# What does scale exactly mean?

I am not so familiar with statistical concepts. I am preparing a questionnaire to measure underlying constructs that affect pedestrian's road crossing behavior. However, I came across this term called "scale". Earlier I used to think that scale simply means measurement scale (e.g. nominal, ordinal, numerical etc.). But I have seen people using the term "scale construction". Could someone me tell me what it means by constructing a scale (as asked in this question: https://www.researchgate.net/post/What_is_the_fundamental_procedure_for_Scale_construction)?

Update: I have updated the question to be more clear and precise.

• It would help a lot if you could provide a link to where you read the word that confused you. With PCA it could just mean multiplication. – Dan Jul 11 '18 at 8:56
• I mentioned PCA just to tell that how I had to use statistics. My question about "scale" was not related to PCA. I am sorry for the confusion. However, following link contains what I wanted to ask about: researchgate.net/post/… – Muhammad Abdullah Jul 11 '18 at 11:16
• That link is talking about rating scales. An appropriate English definition of this use of the word scale is a set of numbers, amounts, etc., used to measure or compare the level of something – Dan Jul 11 '18 at 11:20
• "scale" is one of those words that have multiple meanings, each in their own context. At least three come immediately to mind in statistics – Glen_b Jul 11 '18 at 13:24

This word has many meanings, e.g.

• measurement scale (nominal, ordinal, etc.) is a classification of variables in statistics in terms of mathematical operations that can be applied to them,
• in probability and statistics scaling factor of probability distribution, so $Y = bX$ is a random variable defined in terms of random variable $X$ scaled by the $b$,
• what follows, we have location-scale distributions with location $a$ and scale $b$ parameters, $Y = a + bX$ (e.g. mean and variance in normal distribution) that lead to transforming probability density function to $f_Y = f_X(\tfrac{X-a}{b})\,/\,b$, and cumulative distribution function to $F_Y = F_X(\tfrac{X-a}{b})$,
• in psychometrics people often call the questionnaire as "scale", e.g. Wechsler Adult Intelligence Scale is one of the most popular IQ tests.

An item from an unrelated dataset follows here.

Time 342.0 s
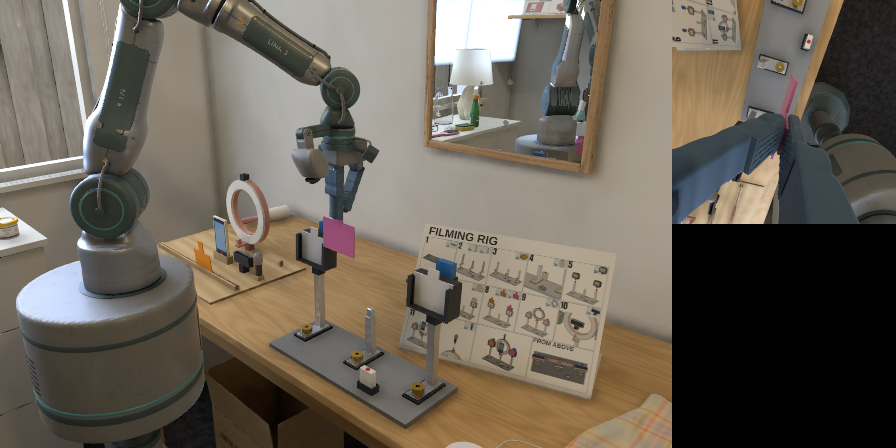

What exactly it means depends on context.

• Helpful, but I think your second bullet point conflates two distinct ideas. A scale parameter measuring spread (dispersion is another common word) generally has units and dimensions that are the same as the original variable, or is reducible to such. So a normal distribution fittted to data on weights has a standard deviation with the same units and dimensions; and similarly in general. Your example $Y=bX$ has $b$ as what might often be called a multiplicative or scale factor (rather than a scale parameter). – Nick Cox Jul 11 '18 at 8:55

A guess:

"scale" in PCA could arise form question "should we standardize variables before running PCA?".

The answer is "Yes", because if we do not, a scale of variable affects results. If, for example, one of variables is in centimeters and we change it's scale to meters, we would get completely different results in PCA.

Also if scale of one of the variables is from 0 to 1 and another from 0 do 1000, the later would have greater impact on PCA results.

So, my guess is that scale here means "unit", "range", "extent" etc.

Plus, R function that performs standardization is... scale :)